About a month or so ago I received a sample of "microfossil dirt" from the Gene Autry Shale Member of the Golf Course Formation, which crops out in Johnston County, Oklahoma, in the Ardmore Basin. The Golf Course Formation is of Lower Pennsylvanian (Morrowan) age. The sample contains abundant foraminifera, although it is not rich in numbers of species. There are also some good ostracodes. Preservation is quite variable: a few specimens are essentially perfect, but most show varying degrees of crushing or recrystallization.
The commonest foram in the sample is Ammodiscus semiconstrictus Waters, 1927. Most specimens are almost perfectly circular, like the one on the left, while others show deformation to a more-or-less oval shape, like the one on the right. Size of these specimens shows much variation: the larger specimen in this image is 1.0 mm in greatest width, and a few are a bit larger. Some tiny specimens are only 0.2 mm in width. The test is finely arenaceous, and seems to be composed mainly of tiny bits of carbonate mud. This wall composition is typical of all but one of the foraminifera specimens I have found in this sample thus far.
Another common species in the sample is Hyperammina bulbosa Cushman & Waters, 1927. These are never found intact. The test shows only two chambers, a sac-like proloculus followed by a long, straight tubular chamber. In this image we see three proloculi, with the straight tubular chamber broken off at some distance away. (The specimen on the left is 1.8 mm long.) Fragments of the tubular chambers are very abundant, more so than the proloculi. (Each individual has only one proloculus, but the tubular chamber can easily be broken into 5-10 pieces, making such fragments more abundant.) A fairly long fragment of this sort is shown at the bottom of the image. These tubes may be slightly irregular, and occasionally show fine, transverse growth lines. The tubular chambers do not contain septa, however.
Less common is Nodosinella glennensis Harlton, 1927. This is a robust, uniserial species with a round, terminal aperture. The subglobular chambers are typically crushed at right angles to the growth axis, as seen in the image on the left. (Length of this specimen is 2.2 mm.) The image on the right shows a terminal chamber, broken off from the remainder of the test, with the terminal aperture clearly indicated. This final chamber was only partially crushed.

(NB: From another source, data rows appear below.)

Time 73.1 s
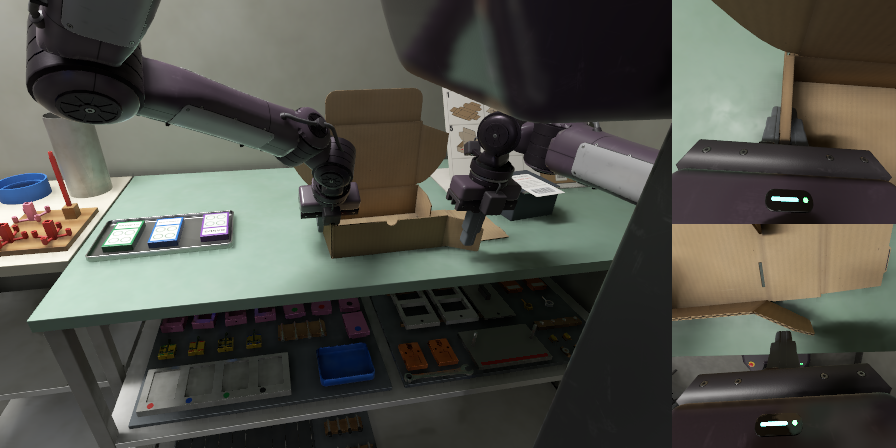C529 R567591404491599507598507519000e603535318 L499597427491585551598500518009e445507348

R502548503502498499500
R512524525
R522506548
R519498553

More rarely, one finds a specimen that has been crushed parallel to the axis of growth. This produces a form that looks like a stack of coins. In this image, the early chambers are on top, and the test is resting on its terminal face. (If you turn it over, the aperture is present in the center of the terminal face.)

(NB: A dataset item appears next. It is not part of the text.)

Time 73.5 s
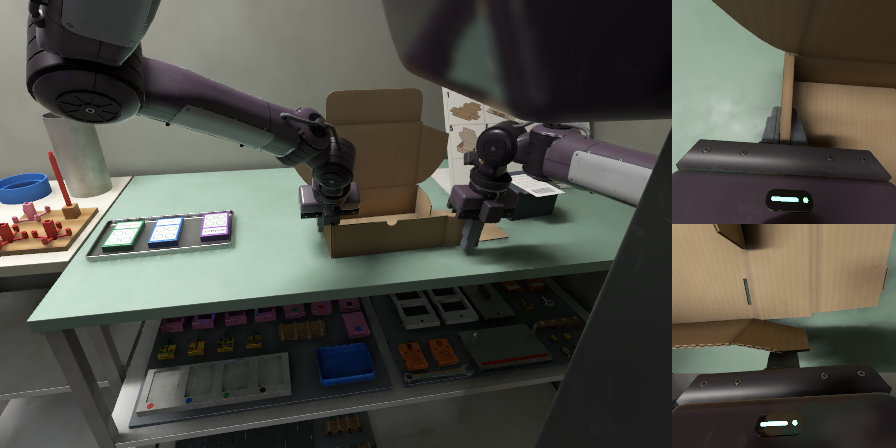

I suspect that this last image shows a specimen of the same species that has not been crushed. Chambers have been broken off of both ends, but the size and uniserial construction are correct. It looks very much like Harlton's original illustrations of the species, which was described from relatively undeformed specimens.
Finally, we see Endothyra whitesidei Galloway & Ryniker, 1930, a specimen that is 1.1 mm in greatest width. This specimen was unique in the sample, and looks rather different from the others. It is amber in color, and slightly shiny. The Treatise on Invertebrate Paleontology describes all members of the superfamily Endothyracea as being calcareous imperforate, with some arenaceous material in the more "primitive" forms. I see no trace of arenaceous structure in this specimen, but it is certainly imperforate.
I continue to struggle with the whole question of wall composition. If you see sand grains or sponge spicules in the wall, then the specimen is clearly agglutinated. Calcareous, hyaline walls, with their (usually) obvious perforations are also easy to recognize. What is not clear to me is the distinction between the secreted calcareous (but imperforate) type of wall, and the agglutinated wall composed of fine calcareous particles in a secreted, calcareous cement. How would they look different?